For small `N`, insertion sort in fact does beat merge sort. It's also faster for almost-sorted arrays.

Although it is one of the elementary sorting algorithms with `O(N^2)` worst-case time, insertion sort is the algorithm of choice either when the data is nearly sorted (because it is adaptive) or when the problem size is small (because it has low overhead).
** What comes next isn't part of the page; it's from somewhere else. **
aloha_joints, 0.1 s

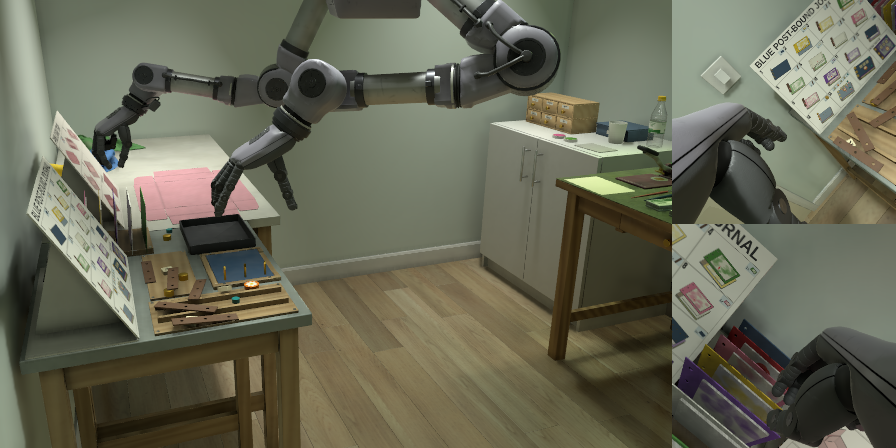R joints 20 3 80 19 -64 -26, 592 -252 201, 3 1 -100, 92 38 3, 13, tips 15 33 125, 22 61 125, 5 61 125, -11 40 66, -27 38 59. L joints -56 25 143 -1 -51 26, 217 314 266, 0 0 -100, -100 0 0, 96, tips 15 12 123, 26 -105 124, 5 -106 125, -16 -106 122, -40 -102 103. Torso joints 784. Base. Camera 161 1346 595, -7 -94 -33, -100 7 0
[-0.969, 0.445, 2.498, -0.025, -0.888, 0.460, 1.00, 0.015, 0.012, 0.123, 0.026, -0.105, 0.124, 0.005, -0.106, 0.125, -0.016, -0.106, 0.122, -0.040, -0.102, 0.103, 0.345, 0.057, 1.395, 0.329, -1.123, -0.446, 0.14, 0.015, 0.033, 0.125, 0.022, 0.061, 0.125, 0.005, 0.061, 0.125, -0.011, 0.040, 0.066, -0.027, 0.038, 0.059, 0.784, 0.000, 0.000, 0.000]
For these reasons, and because it is also stable, insertion sort is often used as the recursive base case (when the problem size is small) for higher overhead divide-and-conquer sorting algorithms, such as merge sort or quick sort.

• Some algorithm A1 with higher asymptotic upper bound may be preferable than another known algorithm A2 with lower asymptotic upper bound
• Perhaps A2 is just too complicated to implement
• Or perhaps it doesn't matter in the range of `N` considered
• Some hybrid algorithms may adapt different algorithms depending on the input size

### 相关问题

• 哪种排序算法最适合对几乎完全排序的列表进行重新排序？
• 是否有充分的理由使用插入排序？

### 数值示例

• `f(x) = 2x^2`; this function has a quadratic growth rate, i.e. "`O(N^2)`"
• `g(x) = 10x`; this function has a linear growth rate, i.e. "`O(N)`"

Note that between `x=0..5`, `f(x) <= g(x)`, but for any larger `x`, `f(x)` quickly outgrows `g(x)`.

Many tests and comparisons of sorting algorithms have been made, and it was decided that because insertion sort beats merge sort for small arrays, it was worth it to implement both for `Arrays.sort`.